Ice fishing has a way of punishing the unprepared. You drive out to a frozen lake at dawn, drill your hole, and then realize the one thing you left behind is the thing you needed most. Ice Fishy was built specifically to prevent that moment — it gives you a structured checklist you can run through before departure, covering your equipment and everything else that needs to be in order before you head out.

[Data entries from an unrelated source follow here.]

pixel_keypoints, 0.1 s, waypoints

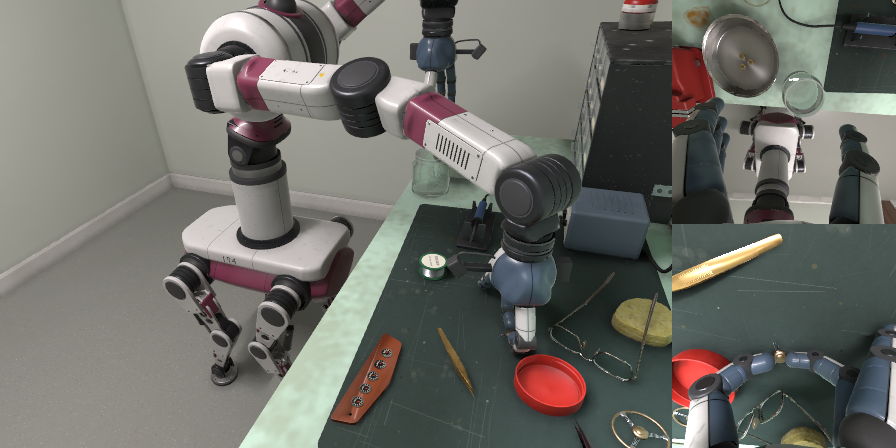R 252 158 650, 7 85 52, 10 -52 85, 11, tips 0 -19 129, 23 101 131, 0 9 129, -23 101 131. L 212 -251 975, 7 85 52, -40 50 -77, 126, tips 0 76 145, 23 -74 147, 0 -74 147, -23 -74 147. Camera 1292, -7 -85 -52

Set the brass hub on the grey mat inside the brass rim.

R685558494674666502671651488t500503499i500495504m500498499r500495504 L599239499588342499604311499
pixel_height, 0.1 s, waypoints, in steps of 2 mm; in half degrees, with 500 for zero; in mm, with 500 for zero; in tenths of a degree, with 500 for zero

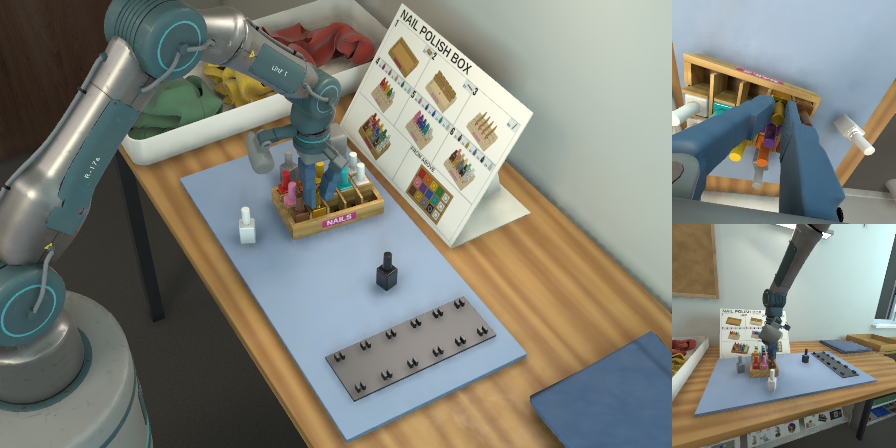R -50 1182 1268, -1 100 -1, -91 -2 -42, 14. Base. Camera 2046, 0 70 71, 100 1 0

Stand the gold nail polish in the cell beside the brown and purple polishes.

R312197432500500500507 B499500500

What the app actually does
- Provides a pre-departure checklist to go through your gear and supplies before leaving home
- Lets you check off items one by one so nothing gets overlooked in the rush
- Helps you structure your preparations in a clear, organized way rather than relying on memory
- Works equally well for beginners and experienced fishermen who want every detail under control
Design and feel
The app leads with simplicity. The loading screen sets the mood immediately — a semi-realistic winter landscape of snow-covered pine trees, a frozen lake surface with cracked ice, and a cyan sonar pulse animation playing over the water. The icon carries the same arctic energy: bold 3D lettering, leaping red-orange fish, an open tackle box, and scattered gold coins against snowy mountain peaks. Visually, it commits to the ice fishing atmosphere without cluttering the actual utility underneath.

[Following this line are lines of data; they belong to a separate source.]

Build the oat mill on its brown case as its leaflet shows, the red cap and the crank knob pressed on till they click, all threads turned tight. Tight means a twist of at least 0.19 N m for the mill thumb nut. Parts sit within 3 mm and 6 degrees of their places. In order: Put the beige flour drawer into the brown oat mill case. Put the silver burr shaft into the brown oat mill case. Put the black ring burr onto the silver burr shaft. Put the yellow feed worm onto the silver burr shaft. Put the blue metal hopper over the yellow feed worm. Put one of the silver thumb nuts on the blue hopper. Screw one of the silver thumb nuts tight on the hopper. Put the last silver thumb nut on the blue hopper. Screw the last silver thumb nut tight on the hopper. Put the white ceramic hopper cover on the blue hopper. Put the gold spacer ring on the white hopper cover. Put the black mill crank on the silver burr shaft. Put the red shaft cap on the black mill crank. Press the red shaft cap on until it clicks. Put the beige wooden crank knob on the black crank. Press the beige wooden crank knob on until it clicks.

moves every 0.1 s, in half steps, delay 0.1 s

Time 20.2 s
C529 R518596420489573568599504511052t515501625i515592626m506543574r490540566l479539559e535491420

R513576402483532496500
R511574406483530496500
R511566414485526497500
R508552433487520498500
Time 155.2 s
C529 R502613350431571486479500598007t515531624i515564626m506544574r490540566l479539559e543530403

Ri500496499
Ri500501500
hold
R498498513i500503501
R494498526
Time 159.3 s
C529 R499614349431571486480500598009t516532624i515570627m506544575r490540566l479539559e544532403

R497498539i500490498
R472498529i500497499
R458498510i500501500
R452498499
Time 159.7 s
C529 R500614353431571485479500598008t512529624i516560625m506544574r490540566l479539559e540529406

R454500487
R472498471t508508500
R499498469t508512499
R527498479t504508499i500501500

Where the spinning wheel fits in
Beyond the checklist, Ice Fishy includes a prize spinning wheel — a game element with alternating red and blue segments labeled with fish categories like HUGE FISH, BIG ORANGE FISH, MEDIUM FISH, and a SECRET prize. A fishing rod serves as the wheel's pointer, and wins are announced in large golden 3D numerals — x180, x322 — with gold coins flying across the screen and celebration screens featuring a large golden fish character or an excited player avatar. The wheel mechanic shares its DNA with classic reel-based formats: the same anticipation of a pointer settling on a segment, the same burst of coins and light when a big multiplier lands.
A note on accessibility
Several areas would benefit from attention. The spinning wheel segments are differentiated by alternating red and blue colors only, which creates problems for users with red-green color blindness. Radio buttons and toggle switches communicate their selected state through color alone, without additional pattern or label support. The donut chart in the companion screens uses three closely related shades of blue. Some interactive elements — including radio buttons, checkboxes, and slider thumbs — may not meet the recommended 44×44 point minimum touch target size.